URI: 
       # taz.de -- Datenklau Apothekerlobby: Die Komplizen des Maulwurfs
       
       > Im Auftrag eines Apothekerlobbyisten soll ein IT-Mitarbeiter
       > Geheimdokumente ausspioniert haben. Jetzt gibt es möglicherweise
       > Hintermänner.
       
   IMG Bild: Sieht so harmlos aus: Apotheken-Logo
       
       BERLIN taz | Es war eine reguläre Verbandsbesprechung, eingeladen hatte das
       Bundesgesundheitsministerium in Berlin. Zu diskutieren war unter anderem
       die geplante „4. Verordnung zur Änderung der Apothekenbetriebsordnung“.
       
       So heißt das Paragrafenwerk, das neben Vorschriften zur Lagerung von
       Medikamenten beispielsweise regelt, wie groß Apotheken in Deutschland zu
       sein haben („mindestens 110 Quadratmeter“), was genau Pharmazeuten
       dokumentieren müssen, wenn sie Arznei anrühren, und ob jede
       Apothekenklitsche ein eigenes Labor vorhalten muss. Für Apotheker geht es
       dabei stets auch um Macht und Privilegien.
       
       Im Juni 2012 sollte die neue Verordnung in Kraft treten; einige Monate
       vorher trafen sich die Vertreter der Bundesvereinigung Deutscher
       Apothekerverbände, kurz Abda, mit Sachbearbeitern aus dem
       Arzneimittelreferat im Hause von Bundesgesundheitsminister Daniel Bahr
       (FDP).
       
       Ein Austausch, wie er im deutschen Gesundheitswesen gang und gäbe ist: Das
       System basiert auf der gemeinsamen Selbstverwaltung der beteiligten Akteure
       sowie – bei allem Widerstreit der Interessen – auf dem Grundkonsens der
       gegenseitigen Fairness.
       
       ## Fragwürdige Methoden
       
       Bislang jedenfalls.

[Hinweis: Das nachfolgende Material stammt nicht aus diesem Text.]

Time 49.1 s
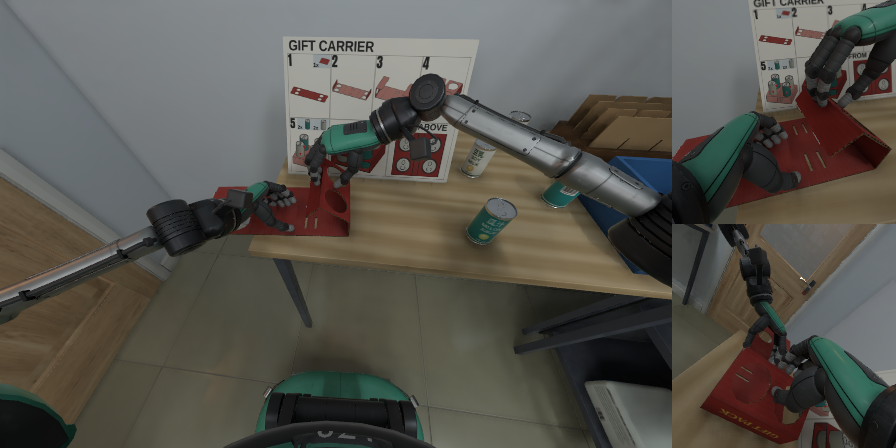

Bis einem der Sachbearbeiter aus dem Ministerium bei
       dem Treffen zufällig ein winziges Detail ins Auge sprang. Ein Detail, das
       ein neues Licht wirft auf die im Dezember bekannt gewordene Datenspionage
       im Bundesgesundheitsministerium – und den Verdacht nährt, die ohnehin schon
       mächtige Apothekerlobby schrecke womöglich nicht vor fragwürdigen Methoden
       zurück, um ihre Interessen durchzusetzen.
       
       Aktuell jedenfalls beschäftigt der Vorfall die Justiz in der Hauptstadt,
       wie die taz aus Ermittlerkreisen erfuhr: Demnach zickten sich bei dem
       Treffen einige Abda-Leute an, weil einer ihrer Kollegen aus der Berliner
       Zentrale offenbar ein Papier dabeihatte, das andere Abda-Leute aus den
       Regionen bis dahin nicht kannten. Der Ministeriumsbeamte jedenfalls, so
       schildern es Ermittler, wurde daraufhin stutzig.
       
       Und erkannte sodann zu seinem Erstaunen, dass das fragliche Papier in den
       Händen des Abda-Mannes ein Papier war, das exakt so auch in seinen eigenen
       – genau! – Ministeriumsunterlagen lag. Und nur dort auch liegen durfte.
       Denn es handelte sich um ein vertrauliches, ausschließlich
       ministeriumsintern zirkulierendes Dokument. Wie war es in die Abda-Mappe
       gelangt?
       
       Dass es im Bundesgesundheitsministerium über Jahre ein Datenleck gegeben
       hat, das ist seit Mitte Dezember bekannt. Damals wurde öffentlich, dass der
       Systemadministrator Christoph H., eingekauft von einem externen
       IT-Dienstleistungsunternehmen, offenbar über Jahre vertrauliche Daten
       ausgespäht hatte, vor allem aus dem Apotheken- und Arzneimittelbereich.
       
       Gegen Geld, das verriet später die Exfrau des ITlers, habe dieser die Daten
       an den Apothekerlobbyisten, ehemaligen Abda-Pressesprecher und seit 2011
       selbstständigen Kommunikationsunternehmer Thomas B. aus Berlin
       weitergegeben; die Rede ist von etwa 500 Euro pro Lieferung, und dies bis
       zu viermal monatlich.
       
       ## Datenübergabe am Gendarmenmarkt
       
       Die Datenübergaben erfolgten nach Recherchen der taz unter anderem auf dem
       Gendarmenmarkt und im Lidl in der Luisenstraße in Berlin-Mitte. Die
       Staatsanwaltschaft ermittelt gegen beide wegen des Verdachts des Ausspähens
       von Daten und Verstoßes gegen das Bundesdatenschutzgesetz; es drohen Geld-
       oder Haftstrafen.
       
       Bereits im November 2012 wurden Privatwohnungen und Büroräume von H. und B.
       durchsucht, Medien und Datenträger beschlagnahmt. Wochenlang gingen die
       Ermittler davon aus, der Lobbyist B. habe den Systemadministrator H.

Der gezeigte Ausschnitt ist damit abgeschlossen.